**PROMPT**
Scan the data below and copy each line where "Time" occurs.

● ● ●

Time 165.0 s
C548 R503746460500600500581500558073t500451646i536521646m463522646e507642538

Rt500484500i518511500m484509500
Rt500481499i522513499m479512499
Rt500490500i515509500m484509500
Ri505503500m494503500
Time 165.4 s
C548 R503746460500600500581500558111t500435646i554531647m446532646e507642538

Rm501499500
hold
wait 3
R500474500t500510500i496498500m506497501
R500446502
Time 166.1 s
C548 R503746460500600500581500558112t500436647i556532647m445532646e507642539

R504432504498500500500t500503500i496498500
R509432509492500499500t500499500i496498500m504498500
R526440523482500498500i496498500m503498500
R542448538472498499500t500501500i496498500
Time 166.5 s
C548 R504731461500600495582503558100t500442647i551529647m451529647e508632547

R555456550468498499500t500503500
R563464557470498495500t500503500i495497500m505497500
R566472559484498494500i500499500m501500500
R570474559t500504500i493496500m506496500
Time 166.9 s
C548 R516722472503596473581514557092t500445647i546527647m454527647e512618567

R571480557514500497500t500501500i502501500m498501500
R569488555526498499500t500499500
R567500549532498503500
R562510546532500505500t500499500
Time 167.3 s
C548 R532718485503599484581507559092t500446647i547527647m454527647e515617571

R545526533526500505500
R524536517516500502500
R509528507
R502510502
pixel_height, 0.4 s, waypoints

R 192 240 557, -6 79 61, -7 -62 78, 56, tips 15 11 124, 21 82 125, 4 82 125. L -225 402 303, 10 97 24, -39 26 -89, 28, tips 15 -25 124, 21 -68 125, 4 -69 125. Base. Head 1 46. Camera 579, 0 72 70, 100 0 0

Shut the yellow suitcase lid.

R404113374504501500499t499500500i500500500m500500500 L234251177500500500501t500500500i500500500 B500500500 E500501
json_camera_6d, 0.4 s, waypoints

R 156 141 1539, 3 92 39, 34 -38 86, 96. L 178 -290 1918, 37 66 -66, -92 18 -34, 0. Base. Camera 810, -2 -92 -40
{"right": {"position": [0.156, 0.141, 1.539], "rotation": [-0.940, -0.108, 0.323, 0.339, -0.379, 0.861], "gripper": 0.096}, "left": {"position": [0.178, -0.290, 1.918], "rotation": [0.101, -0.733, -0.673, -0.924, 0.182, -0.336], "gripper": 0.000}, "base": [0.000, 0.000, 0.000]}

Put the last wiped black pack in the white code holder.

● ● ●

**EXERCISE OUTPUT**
Time 165.0 s
Time 165.4 s
Time 166.1 s
Time 166.5 s
Time 166.9 s
Time 167.3 s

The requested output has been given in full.